花束を君に、の続編と言う形になります。前作で恋人関係になった彼女と彼のその後を少し描きました。

私、藤堂沙織には、つい最近恋人が出来た。

毎週水曜日に花屋にやってくる三島要さんである。彼と付き合い始めて少し経つがまだまだ知らないことはたくさんで、ふとした瞬間に知らない彼が覗くことに私はどきどきと嬉しさで胸がいっぱいになる。これは初めてのデートの日のことだ。


日曜日の朝。いつもの目覚ましが鳴る、10分前に目が覚めた。そう、今日は待ちに待った三島さんとの初デートである。付き合うことになったものの、互いに忙しくなかなか時間が作れなかった。だから、やっと重なった休みのデートという訳だ。デートに誘ってくれた時の三島さんの顔が忘れられない。つい、先週の水曜日のことだった。

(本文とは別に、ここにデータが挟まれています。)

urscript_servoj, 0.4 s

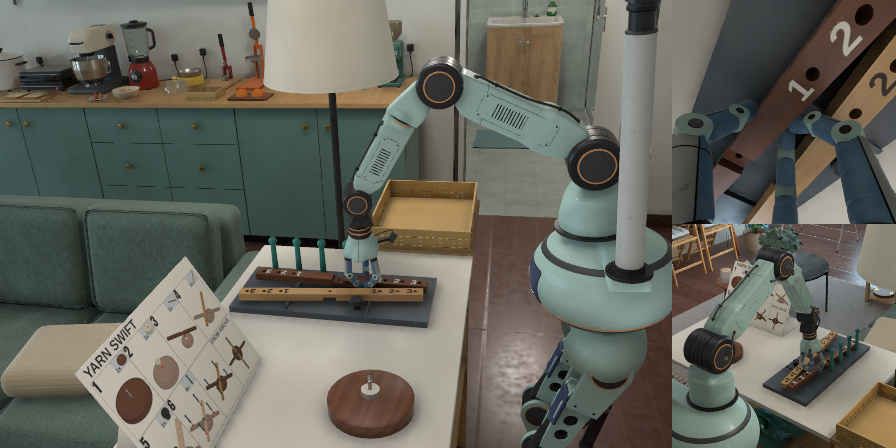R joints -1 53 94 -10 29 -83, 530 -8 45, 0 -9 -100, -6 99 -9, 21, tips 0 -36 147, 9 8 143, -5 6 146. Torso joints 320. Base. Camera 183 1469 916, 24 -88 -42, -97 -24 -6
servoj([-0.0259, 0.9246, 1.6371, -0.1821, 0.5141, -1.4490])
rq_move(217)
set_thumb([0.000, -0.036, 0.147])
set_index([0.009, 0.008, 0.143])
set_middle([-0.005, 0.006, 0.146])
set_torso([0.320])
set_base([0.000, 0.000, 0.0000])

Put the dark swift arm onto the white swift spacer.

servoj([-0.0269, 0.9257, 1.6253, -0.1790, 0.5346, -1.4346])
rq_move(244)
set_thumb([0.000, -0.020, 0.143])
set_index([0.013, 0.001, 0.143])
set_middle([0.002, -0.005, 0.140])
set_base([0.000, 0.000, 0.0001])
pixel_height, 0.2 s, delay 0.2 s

「今度の日曜日、藤堂さんは空いていますか?良ければデートに行きませんか?」

そう言いながら恥ずかしそうに三島さんが私に微笑んだ。

「空いています!ぜひ、行きたいです!!」

三島さんのことをもっと知りたいと思っていた私はすぐにその案に二つ返事で返した、

「藤堂さんさえ良ければ、俺にいい考えがあるんです。」

「ぜひ!!どんな考えでしょう…?」

「ありがとうございます。ではそれは、当日のお楽しみということで。」

そう言って少しいたずらな笑みを浮かべ、三島さんは私の手を取った。いつもは恥ずかしそうに微笑む彼とはまた違った、少年らしい笑みに私の心臓は大きくはねたのだった。


「いけない、準備しなくちゃ…!」

水曜日を思い出してるうちに時間が過ぎてしまう。そう思い、起きて顔を洗い、朝食を済ませた。

三島さんとの、初めてのデートだ。彼にはもっと私を知って欲しいし、素直に可愛いと思われたい。普段からも何かあれば率直に可愛いと言ってくれる彼だが、それはそれ、これはこれである。そう思いながらクローゼットを開き、先日買った服を取り出す。今日着るのは白くふわっとした袖の半袖に、細かな花柄の膝より少し長めのスカート。そしてお気に入りの少し編み上げたサンダルである。メイクはいつもよりも少し明るめにしてみた。肩より少し長い髪は編み込み、だんごでまとめてみる。これでいつもより雰囲気は大人っぽくなっただろうか…そう思いながら鏡にうつる、自身の少し緩んだ顔を見つめた。約束の時間までまだ時間があるが、少し早めに家を出ようか。そう思い、私は鏡の前を後にした。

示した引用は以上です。